Grecco's Pizza is the BEST!

The other night we went to Grecco’s, home of the best pizza in the universe. We took Hub’s mother with us, because we always do, and each of us ordered our “usuals.”

The staff at Grecco’s knows us so well, all we have to do is walk in and they say, “The usual?” and we say “Yup,*” and then we sit down in OUR BOOTH and wait a few minutes and, like magic, our food appears and it’s always superb.

This night, we had a new waitress, and we had to actually order from the menu in front of her because she’s not used to the place and the fact that almost everybody who goes there is a “regular” and has “the usual.” She’ll learn. She was a sweet girl; she’s just new.

To continue this fascinating saga, we sat there and waited, and waited, and waited, and then two of our three got their food and ate their food and finished their food and the third of the three was still waiting, and, well, we started to wonder what was wrong back there in the kitchen with my “usual.”

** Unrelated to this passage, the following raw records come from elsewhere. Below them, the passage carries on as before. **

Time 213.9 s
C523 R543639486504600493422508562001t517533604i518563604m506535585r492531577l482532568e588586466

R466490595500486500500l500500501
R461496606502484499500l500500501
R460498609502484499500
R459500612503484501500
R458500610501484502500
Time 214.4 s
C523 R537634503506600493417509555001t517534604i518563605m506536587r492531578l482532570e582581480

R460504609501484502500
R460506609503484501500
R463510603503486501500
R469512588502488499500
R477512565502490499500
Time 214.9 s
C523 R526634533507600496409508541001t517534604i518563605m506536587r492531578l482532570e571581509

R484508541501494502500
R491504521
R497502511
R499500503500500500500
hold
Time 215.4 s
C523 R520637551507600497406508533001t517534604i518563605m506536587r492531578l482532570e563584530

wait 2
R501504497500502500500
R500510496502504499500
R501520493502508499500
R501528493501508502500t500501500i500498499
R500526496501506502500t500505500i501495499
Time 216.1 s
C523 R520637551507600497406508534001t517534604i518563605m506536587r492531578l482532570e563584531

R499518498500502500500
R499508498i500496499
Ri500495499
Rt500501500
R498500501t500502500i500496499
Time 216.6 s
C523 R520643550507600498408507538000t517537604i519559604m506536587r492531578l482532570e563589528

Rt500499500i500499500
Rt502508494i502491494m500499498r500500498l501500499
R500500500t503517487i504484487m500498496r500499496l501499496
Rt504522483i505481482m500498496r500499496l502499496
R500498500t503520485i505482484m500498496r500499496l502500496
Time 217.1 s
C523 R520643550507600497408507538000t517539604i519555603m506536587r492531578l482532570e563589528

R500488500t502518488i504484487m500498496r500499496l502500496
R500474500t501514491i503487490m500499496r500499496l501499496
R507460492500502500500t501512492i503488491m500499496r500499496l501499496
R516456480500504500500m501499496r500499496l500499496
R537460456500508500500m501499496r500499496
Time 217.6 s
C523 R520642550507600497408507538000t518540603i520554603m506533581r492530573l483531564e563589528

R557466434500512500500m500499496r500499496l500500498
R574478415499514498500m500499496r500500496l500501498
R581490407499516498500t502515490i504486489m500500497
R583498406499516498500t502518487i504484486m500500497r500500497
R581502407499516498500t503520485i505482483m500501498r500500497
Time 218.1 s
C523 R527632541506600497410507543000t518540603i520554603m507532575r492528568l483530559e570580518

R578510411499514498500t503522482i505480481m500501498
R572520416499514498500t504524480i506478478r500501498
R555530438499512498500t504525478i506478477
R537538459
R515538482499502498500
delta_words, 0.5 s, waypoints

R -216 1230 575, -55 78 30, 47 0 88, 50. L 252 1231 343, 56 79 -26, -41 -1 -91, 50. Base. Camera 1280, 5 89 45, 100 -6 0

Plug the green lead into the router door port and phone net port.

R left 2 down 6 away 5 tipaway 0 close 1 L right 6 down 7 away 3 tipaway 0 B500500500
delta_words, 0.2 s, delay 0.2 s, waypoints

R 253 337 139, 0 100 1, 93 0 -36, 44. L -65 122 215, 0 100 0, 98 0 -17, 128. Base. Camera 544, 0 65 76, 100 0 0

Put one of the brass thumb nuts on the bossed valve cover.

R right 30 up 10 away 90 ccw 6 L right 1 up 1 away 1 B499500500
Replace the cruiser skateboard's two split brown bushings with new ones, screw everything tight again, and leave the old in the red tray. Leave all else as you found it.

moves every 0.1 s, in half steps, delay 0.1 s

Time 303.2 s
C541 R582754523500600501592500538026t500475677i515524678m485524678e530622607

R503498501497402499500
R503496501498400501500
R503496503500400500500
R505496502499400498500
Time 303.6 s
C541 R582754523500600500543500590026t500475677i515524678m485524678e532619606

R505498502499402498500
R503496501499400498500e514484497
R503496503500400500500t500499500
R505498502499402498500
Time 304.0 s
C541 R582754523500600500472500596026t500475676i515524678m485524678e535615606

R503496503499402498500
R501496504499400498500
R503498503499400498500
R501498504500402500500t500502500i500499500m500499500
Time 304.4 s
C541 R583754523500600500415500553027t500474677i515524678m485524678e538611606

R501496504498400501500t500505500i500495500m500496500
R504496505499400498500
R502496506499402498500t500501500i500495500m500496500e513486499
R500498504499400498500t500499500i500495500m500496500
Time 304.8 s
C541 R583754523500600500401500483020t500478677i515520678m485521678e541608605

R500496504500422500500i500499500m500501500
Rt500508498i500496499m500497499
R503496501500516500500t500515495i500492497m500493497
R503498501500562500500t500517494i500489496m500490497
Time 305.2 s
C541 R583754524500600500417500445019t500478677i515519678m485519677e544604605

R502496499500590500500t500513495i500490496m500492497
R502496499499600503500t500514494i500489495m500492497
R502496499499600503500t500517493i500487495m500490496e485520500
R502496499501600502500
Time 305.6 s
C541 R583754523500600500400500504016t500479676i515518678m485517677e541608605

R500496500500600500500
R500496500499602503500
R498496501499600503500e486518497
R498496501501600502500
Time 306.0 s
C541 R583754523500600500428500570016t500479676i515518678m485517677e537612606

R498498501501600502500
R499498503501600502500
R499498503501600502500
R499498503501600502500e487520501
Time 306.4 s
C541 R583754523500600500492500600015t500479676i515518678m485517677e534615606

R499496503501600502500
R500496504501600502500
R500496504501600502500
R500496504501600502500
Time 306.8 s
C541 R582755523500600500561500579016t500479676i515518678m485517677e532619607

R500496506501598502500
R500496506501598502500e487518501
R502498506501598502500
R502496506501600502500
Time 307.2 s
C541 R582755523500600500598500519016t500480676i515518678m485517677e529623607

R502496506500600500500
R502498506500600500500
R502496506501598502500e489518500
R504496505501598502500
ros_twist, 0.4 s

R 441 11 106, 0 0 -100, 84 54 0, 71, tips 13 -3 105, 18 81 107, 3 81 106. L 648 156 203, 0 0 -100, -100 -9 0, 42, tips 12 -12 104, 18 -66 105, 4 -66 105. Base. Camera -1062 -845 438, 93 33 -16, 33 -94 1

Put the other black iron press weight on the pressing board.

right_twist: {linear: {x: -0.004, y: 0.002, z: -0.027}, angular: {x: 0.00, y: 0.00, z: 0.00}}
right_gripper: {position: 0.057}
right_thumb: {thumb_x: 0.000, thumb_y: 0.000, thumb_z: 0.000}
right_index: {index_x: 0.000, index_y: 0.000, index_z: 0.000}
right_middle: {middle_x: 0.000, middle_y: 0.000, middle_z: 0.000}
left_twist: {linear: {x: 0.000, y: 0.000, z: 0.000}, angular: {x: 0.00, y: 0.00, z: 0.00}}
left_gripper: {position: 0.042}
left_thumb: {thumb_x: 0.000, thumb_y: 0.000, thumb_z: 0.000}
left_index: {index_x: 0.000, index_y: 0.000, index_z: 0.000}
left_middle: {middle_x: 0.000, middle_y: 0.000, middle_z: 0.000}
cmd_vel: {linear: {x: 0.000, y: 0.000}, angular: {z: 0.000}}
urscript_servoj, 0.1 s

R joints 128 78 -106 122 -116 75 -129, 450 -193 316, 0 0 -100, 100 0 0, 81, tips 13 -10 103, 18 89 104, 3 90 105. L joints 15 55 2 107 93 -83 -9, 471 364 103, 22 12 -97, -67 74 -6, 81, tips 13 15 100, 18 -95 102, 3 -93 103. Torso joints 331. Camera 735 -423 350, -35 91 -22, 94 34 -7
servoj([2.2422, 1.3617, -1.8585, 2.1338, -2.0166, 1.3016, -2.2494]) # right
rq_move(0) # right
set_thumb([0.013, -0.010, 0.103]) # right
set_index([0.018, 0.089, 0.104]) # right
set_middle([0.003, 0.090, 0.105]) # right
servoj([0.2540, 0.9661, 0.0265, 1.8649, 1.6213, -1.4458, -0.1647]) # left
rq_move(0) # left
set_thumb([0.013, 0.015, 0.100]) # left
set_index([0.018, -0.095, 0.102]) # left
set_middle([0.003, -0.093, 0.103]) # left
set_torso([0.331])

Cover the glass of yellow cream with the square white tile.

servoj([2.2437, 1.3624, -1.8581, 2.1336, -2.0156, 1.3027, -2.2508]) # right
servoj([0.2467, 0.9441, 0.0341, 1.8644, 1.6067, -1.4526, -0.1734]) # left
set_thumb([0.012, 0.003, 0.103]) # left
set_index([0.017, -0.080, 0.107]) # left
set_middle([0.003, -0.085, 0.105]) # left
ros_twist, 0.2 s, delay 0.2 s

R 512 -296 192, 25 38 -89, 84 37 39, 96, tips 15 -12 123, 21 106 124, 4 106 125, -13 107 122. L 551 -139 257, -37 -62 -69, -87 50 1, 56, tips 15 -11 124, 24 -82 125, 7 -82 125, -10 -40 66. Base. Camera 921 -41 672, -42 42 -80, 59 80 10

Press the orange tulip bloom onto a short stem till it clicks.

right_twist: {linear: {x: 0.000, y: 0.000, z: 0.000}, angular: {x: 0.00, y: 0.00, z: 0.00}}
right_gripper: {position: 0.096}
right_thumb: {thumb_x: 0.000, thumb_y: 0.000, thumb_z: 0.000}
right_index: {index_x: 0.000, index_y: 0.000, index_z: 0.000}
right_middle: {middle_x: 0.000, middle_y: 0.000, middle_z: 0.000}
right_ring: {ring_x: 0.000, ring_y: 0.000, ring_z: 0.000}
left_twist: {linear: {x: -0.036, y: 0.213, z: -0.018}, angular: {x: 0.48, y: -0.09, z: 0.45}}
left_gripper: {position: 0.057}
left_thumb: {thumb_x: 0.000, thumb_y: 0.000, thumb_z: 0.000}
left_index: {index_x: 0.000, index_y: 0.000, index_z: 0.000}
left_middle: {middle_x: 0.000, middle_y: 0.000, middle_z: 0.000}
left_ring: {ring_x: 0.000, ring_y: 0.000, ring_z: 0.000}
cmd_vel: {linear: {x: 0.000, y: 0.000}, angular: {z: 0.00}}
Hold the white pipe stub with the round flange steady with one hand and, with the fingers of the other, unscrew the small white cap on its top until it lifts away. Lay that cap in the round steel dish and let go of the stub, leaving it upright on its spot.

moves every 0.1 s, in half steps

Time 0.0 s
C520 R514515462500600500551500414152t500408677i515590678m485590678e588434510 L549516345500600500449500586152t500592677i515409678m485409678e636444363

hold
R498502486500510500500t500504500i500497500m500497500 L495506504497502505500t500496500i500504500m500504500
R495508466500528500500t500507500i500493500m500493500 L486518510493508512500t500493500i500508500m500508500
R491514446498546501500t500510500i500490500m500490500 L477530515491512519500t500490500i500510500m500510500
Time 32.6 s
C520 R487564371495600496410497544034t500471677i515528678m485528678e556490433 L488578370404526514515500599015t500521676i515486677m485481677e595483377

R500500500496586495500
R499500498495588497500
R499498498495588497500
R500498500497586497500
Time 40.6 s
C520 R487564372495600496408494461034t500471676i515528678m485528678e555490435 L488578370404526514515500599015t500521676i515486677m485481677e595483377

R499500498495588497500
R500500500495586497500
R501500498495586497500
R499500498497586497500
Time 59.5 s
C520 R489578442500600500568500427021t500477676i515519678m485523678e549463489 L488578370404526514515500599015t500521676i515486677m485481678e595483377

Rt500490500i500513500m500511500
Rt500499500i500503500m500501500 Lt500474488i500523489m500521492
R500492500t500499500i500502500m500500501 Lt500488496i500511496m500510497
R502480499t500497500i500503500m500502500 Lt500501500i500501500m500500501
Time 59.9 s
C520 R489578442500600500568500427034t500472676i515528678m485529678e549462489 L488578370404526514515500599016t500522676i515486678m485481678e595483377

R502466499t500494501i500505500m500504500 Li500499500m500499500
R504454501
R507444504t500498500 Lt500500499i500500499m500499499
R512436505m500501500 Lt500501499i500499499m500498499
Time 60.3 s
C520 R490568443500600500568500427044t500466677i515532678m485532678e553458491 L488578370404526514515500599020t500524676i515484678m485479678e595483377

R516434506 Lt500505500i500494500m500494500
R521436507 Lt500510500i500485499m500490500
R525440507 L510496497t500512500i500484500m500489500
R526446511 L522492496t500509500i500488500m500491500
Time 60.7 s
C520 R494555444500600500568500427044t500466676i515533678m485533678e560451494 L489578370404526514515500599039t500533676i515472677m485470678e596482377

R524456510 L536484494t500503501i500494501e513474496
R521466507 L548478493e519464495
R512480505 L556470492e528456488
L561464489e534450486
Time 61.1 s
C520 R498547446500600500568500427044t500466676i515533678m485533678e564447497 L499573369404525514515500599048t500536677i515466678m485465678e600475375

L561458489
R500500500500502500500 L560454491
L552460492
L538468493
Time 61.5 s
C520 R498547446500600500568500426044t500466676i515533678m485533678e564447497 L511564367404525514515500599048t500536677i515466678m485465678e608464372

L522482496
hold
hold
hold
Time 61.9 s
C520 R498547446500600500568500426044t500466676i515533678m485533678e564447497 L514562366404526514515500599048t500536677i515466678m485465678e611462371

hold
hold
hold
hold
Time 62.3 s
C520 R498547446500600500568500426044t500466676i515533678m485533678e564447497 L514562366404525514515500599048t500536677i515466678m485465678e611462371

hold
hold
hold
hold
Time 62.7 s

When she finally brought it to our table, it was the wrong pizza. Sometimes, when it’s the wrong pizza, it’s still okay, but not this time. She apologized, another server came out and apologized; everybody apologized. We were not in a hurry and this kind of thing happens, and it really wasn’t a big deal to us, but it was to the restaurant.

They comped our entire order.

See, big chain restaurants have a lot to learn from the small, family-owned restaurants who genuinely care about their customers because they KNOW them. The “regulars” at the big places have their “usuals,” too, but who can remember that when corporate policy rules made by old rich guys in bad suits a thousand miles away have to be followed? The employees at big chains might know their customers, but often their hands are tied by this same corporate policy.
At Grecco’s, the owner is usually back in the kitchen, helping. At most of the big chains, the owner doesn’t know that beef comes from cows. At Grecco’s, we’re known by name. At a big chain, we’re known by a number.

Last December, my Other Sister took us all to dinner in a big fancy expensive restaurant, and our waiter spilled a pitcher of ice water, cubes and all, down my back. It was two days before the lining of my coat was dry. We got nothing from the restaurant, not even a little discount. I’d tell you the name of the restaurant but I’m not that petty.

Grecco’s accidentally brings us the wrong pizza, and felt so bad they comped everyone at the table’s dinner.

Which of these two restaurants has the best “corporate policy?”

When you come to visit me, I’ll take you to Grecco’s. It’s tiny and oddly-shaped and weird, but the servers are the greatest and the food is divine.

Miguel, I would have taken you there but you left too soon! (Let’s all go to Miguel’s blog and tell him to update! His posts are so beautiful, and he’s not updated since last fall!)

So, Grecco’s, where I get deep-dish Sicilian pizza made from scratch, we’ll keep coming back, and coming back, because you understand far more than just how to make out-of-this-world Italian food of all kinds. You also understand that customers look upon a favorite restaurant as a friend who understands their tastes and remembers them, as well as remembering their names and where they like to sit, and that those customers also know YOUR names, and how old your kids are, etc.

At the big places, I’m ticket #479, fat chick with a soaked, freezing back, we hope she doesn’t sue but otherwise no big deal; at Grecco’s, I’m Jane and my usual is deep-dish Sicilian pizza with extra sauce and a diet coke with innumerable free refills. Our servers also know what Hub and my MIL always order there.

I understand that if a restaurant is HUGE and doesn’t treat their staff well so they quit all the time and rightly so has a big turnover in staff, it’s more difficult to know the customers, but it should still be a goal.

Grecco’s does it, and I have a feeling that even if his restaurant was large, he’d still hire the kind of staff that remembers their customers’ names and what they’ll probably order for dinner.

Hurry on over. You’ll love this place. Pee before you go; they don’t have a public restroom.

* People around here say “Yup.” Sorry.